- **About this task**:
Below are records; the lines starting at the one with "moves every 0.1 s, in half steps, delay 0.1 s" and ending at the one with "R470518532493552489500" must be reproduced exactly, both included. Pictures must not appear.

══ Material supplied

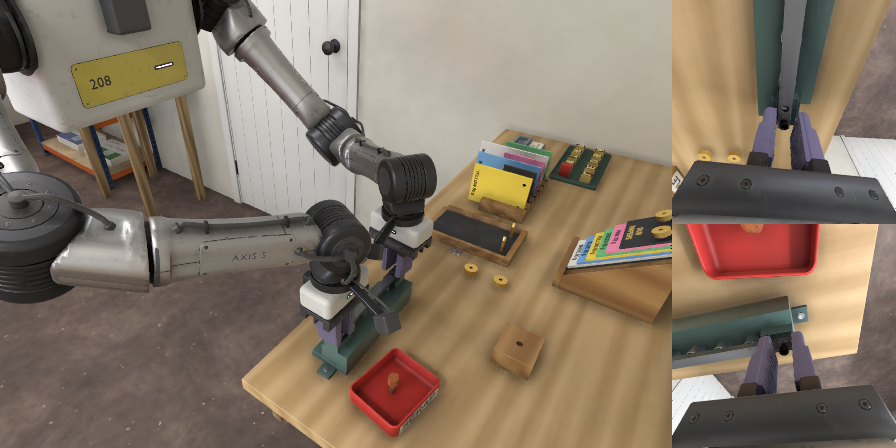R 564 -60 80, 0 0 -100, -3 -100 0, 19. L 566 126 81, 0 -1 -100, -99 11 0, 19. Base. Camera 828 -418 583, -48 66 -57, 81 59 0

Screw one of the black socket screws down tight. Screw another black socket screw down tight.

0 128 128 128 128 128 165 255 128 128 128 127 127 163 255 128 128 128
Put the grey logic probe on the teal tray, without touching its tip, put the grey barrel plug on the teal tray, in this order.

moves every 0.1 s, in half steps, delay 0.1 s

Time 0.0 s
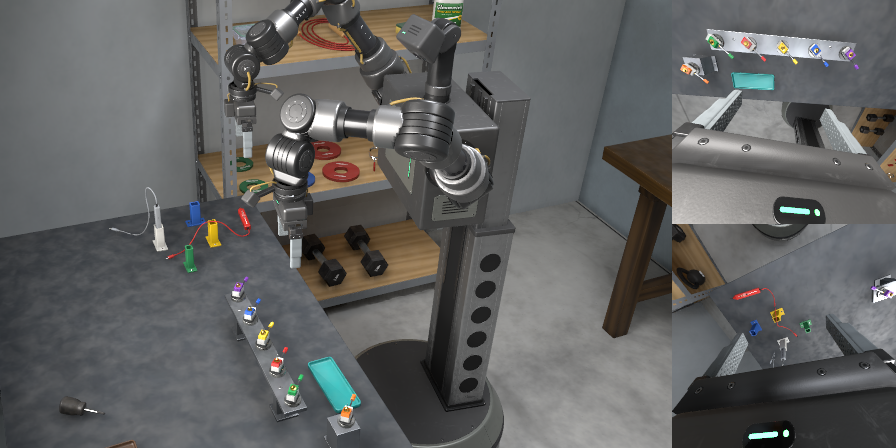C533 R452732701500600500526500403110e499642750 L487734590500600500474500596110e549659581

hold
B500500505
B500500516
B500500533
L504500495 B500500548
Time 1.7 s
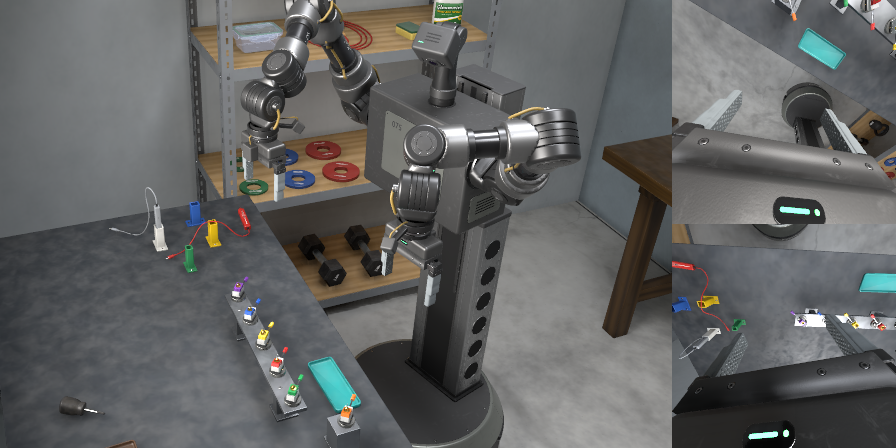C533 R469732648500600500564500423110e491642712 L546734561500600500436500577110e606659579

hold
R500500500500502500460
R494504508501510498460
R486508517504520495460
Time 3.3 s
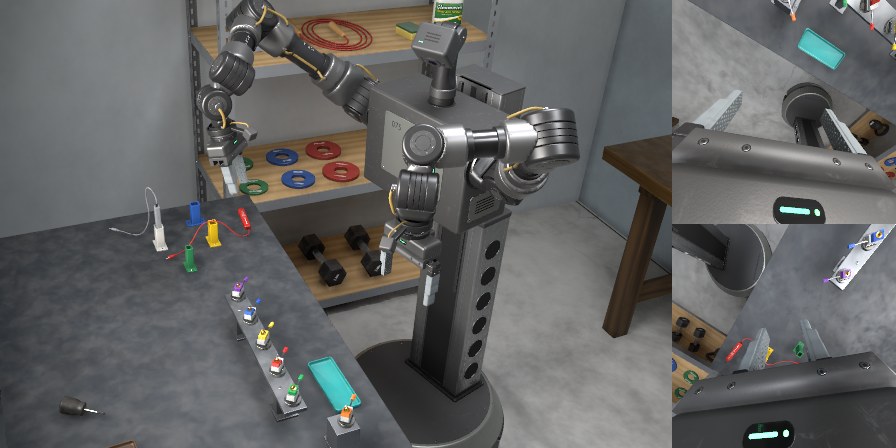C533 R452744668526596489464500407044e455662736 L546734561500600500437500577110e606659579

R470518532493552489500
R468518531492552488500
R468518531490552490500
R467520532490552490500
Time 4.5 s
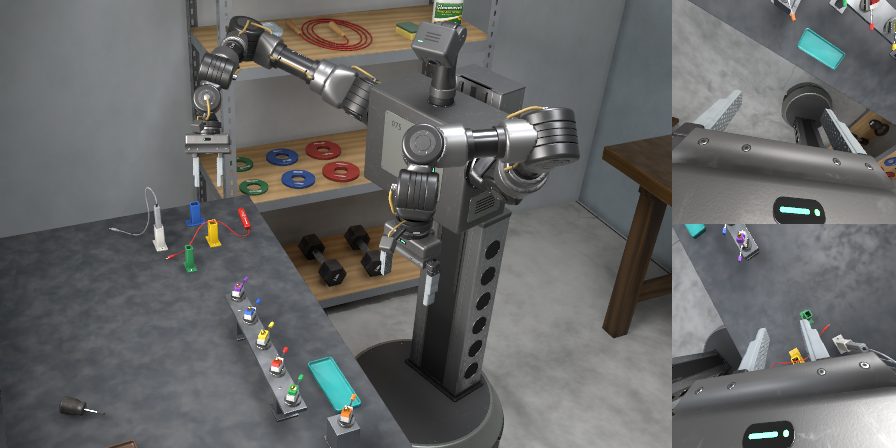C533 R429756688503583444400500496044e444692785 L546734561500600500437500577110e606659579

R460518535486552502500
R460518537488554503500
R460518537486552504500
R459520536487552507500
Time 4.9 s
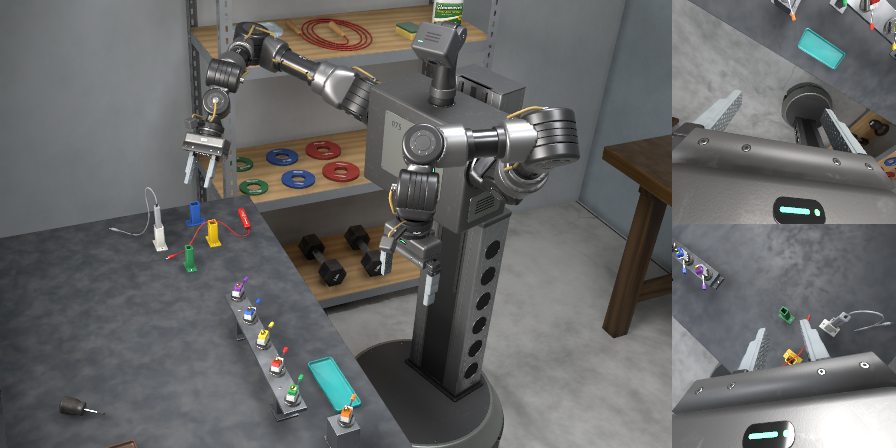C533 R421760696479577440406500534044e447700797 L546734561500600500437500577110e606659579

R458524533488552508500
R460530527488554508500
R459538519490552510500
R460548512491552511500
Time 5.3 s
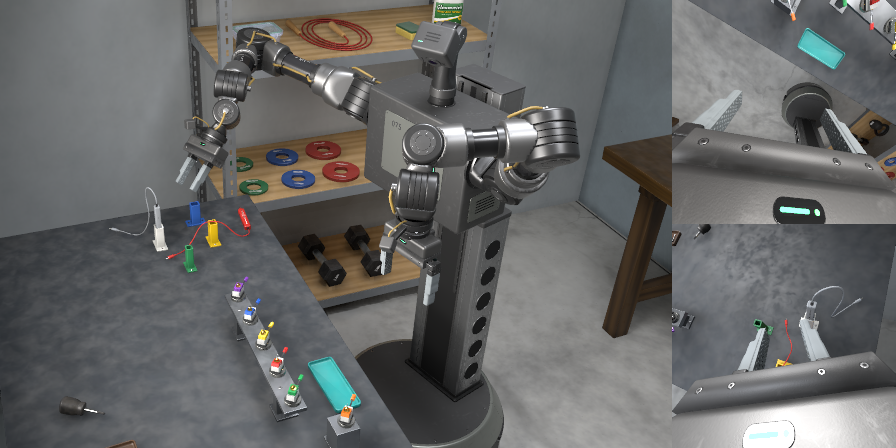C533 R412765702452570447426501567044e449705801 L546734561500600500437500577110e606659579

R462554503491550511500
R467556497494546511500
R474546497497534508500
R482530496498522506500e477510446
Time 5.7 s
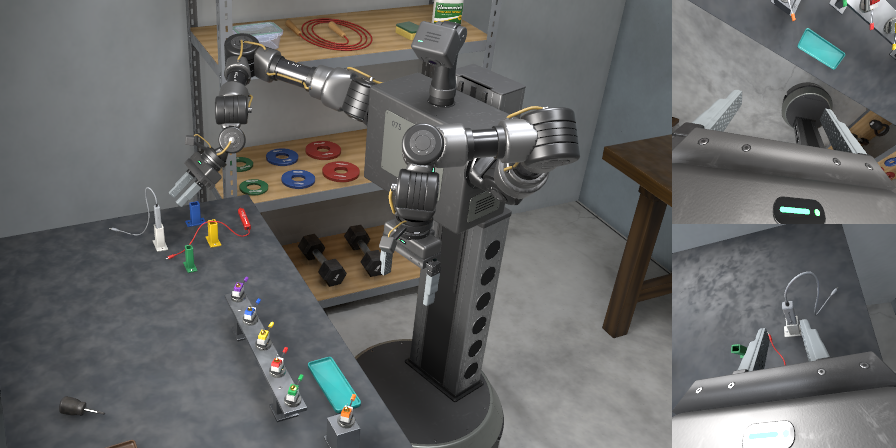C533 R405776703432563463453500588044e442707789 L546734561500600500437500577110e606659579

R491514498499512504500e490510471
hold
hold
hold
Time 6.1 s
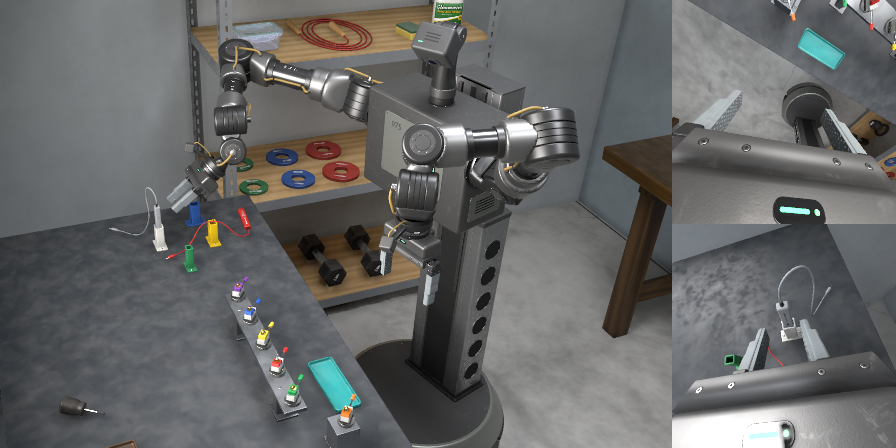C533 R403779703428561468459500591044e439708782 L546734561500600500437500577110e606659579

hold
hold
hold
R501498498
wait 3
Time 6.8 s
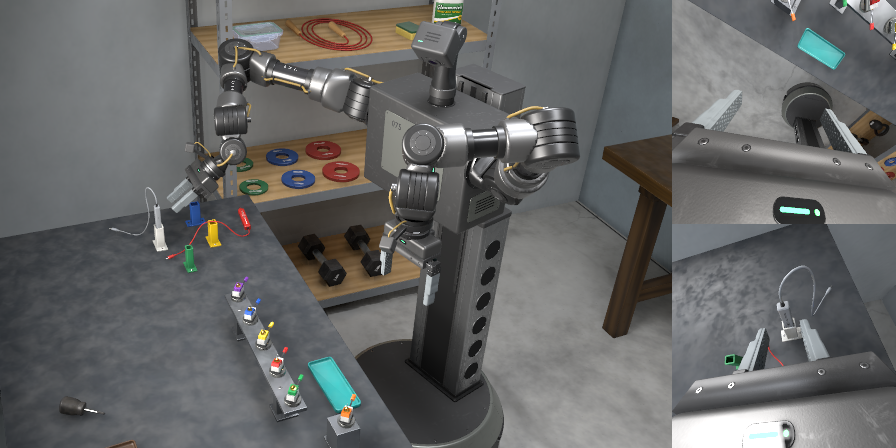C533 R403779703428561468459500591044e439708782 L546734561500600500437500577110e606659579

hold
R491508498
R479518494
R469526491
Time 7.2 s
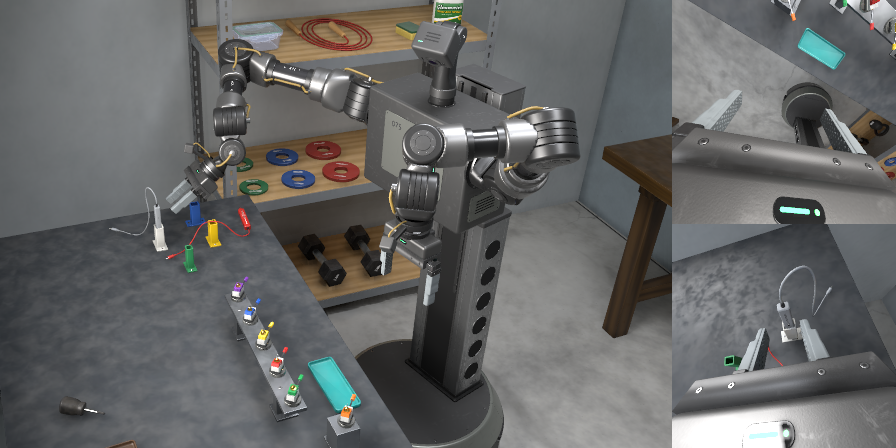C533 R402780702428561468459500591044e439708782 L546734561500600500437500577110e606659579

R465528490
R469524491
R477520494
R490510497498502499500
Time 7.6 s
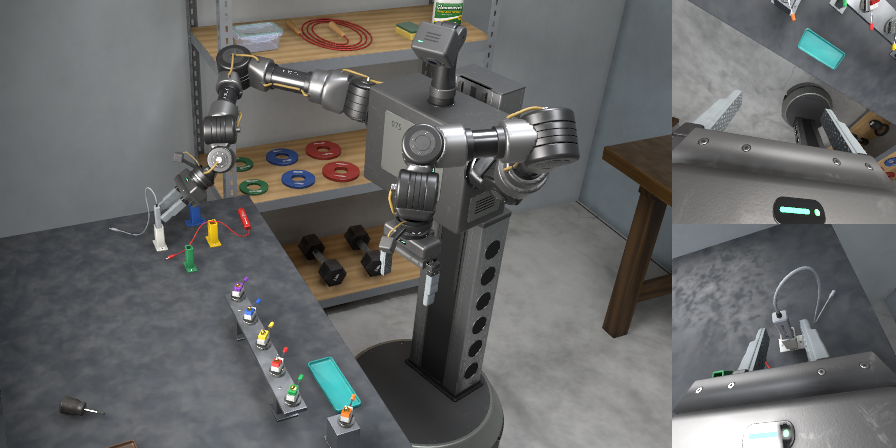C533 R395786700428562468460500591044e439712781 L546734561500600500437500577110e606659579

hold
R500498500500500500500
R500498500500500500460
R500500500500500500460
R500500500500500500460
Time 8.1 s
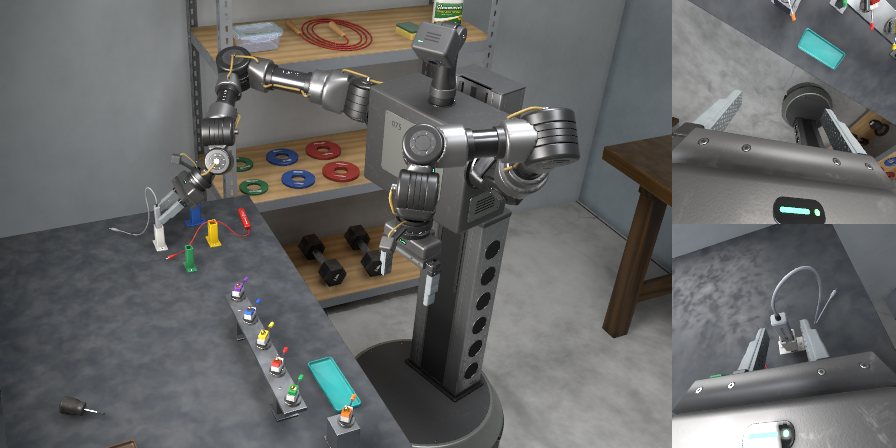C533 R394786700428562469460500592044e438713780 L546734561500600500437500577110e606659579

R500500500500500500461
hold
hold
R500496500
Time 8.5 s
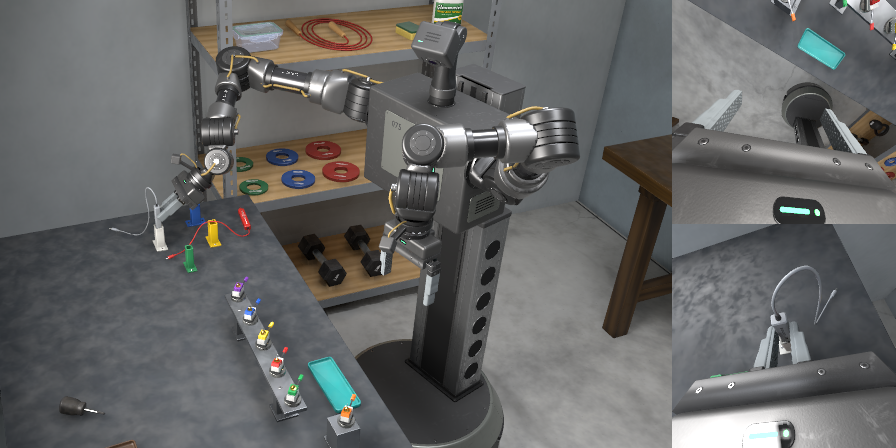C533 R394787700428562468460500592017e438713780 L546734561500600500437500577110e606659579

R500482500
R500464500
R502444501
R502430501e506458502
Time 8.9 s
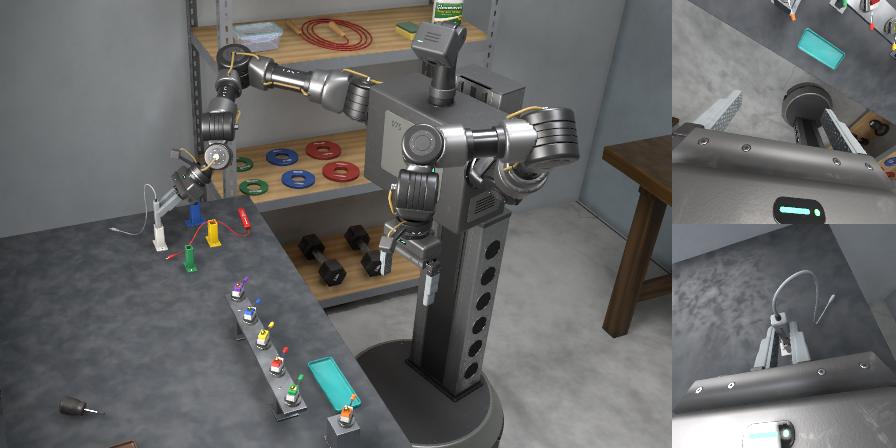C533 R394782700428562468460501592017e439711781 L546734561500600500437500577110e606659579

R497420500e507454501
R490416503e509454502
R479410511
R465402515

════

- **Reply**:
moves every 0.1 s, in half steps, delay 0.1 s

Time 0.0 s
C533 R452732701500600500526500403110e499642750 L487734590500600500474500596110e549659581

hold
B500500505
B500500516
B500500533
L504500495 B500500548
Time 1.7 s
C533 R469732648500600500564500423110e491642712 L546734561500600500436500577110e606659579

hold
R500500500500502500460
R494504508501510498460
R486508517504520495460
Time 3.3 s
C533 R452744668526596489464500407044e455662736 L546734561500600500437500577110e606659579

R470518532493552489500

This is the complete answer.